The Pornographer is exemplary of the Boca do Lixo’s comic style, much of which revolves around fantasy.

The Photographer
Photo: International Film Festival Rotterdam

João Callegaro’s The Pornographer could also be called The Movie Buff. This 1970 film’s hero, Miguel Metralha (Stênio Garcia), is a wannabe gangster whose head dances with images of Cagney and Bogart shootouts. He’s also unemployed. One day he walks into a publisher’s office and says he’d be great for the magazine. As he unveils horrific tales of nude ladies in strange positions (male coworkers giggling, almost cheering with delight), we see pornography, like Hollywood, as a fantasy.

The film is exemplary of the Boca do Lixo’s comic style, much of which revolves around fantasy. Boca characters keep escaping into pop-culture references, and at times the entire movies do. The Pornographer is literally pastiche; Callegaro, who’s spent the rest of his life since making the film in advertising, found scenes from The Public Enemy, Angels with Dirty Faces, and other classic gangster films in the trash outside the American consulate and edited them in. Callegaro then used slapstick to crash the fantasy into reality, as when the hero opens a wonderful looking gift box and a spring-wound boxing glove smacks him. Like many Boca comedies, the film gets more melancholic, in a creepy way, as it goes. The dreamer earns the wrath of real gangsters, who chase him through a fun house. As he turns and turns, fleeing certain death, he keeps confronting in mirrors what a life’s worth of fantasies have helped him create: distorted images of himself.
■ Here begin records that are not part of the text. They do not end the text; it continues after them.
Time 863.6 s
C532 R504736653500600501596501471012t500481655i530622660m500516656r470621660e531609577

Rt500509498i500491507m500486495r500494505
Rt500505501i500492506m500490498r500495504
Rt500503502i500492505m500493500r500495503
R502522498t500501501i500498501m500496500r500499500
“The film is a joke on homages,” Callegaro told a Rotterdam audience, adding that his goal was to “to please friends and anger censors.” Dissertations lie unwritten on how Boca films fought the dictatorship, and one of the key ways was through comedy built on a continual bursting of expectations. Among the film’s funniest jokes is its general lack of nudity; locked in a bare, sterile room with a typewriter, Metralha has little time for women. Go further and see an intellectual refusing engagement with his society. Stop there and see a punk.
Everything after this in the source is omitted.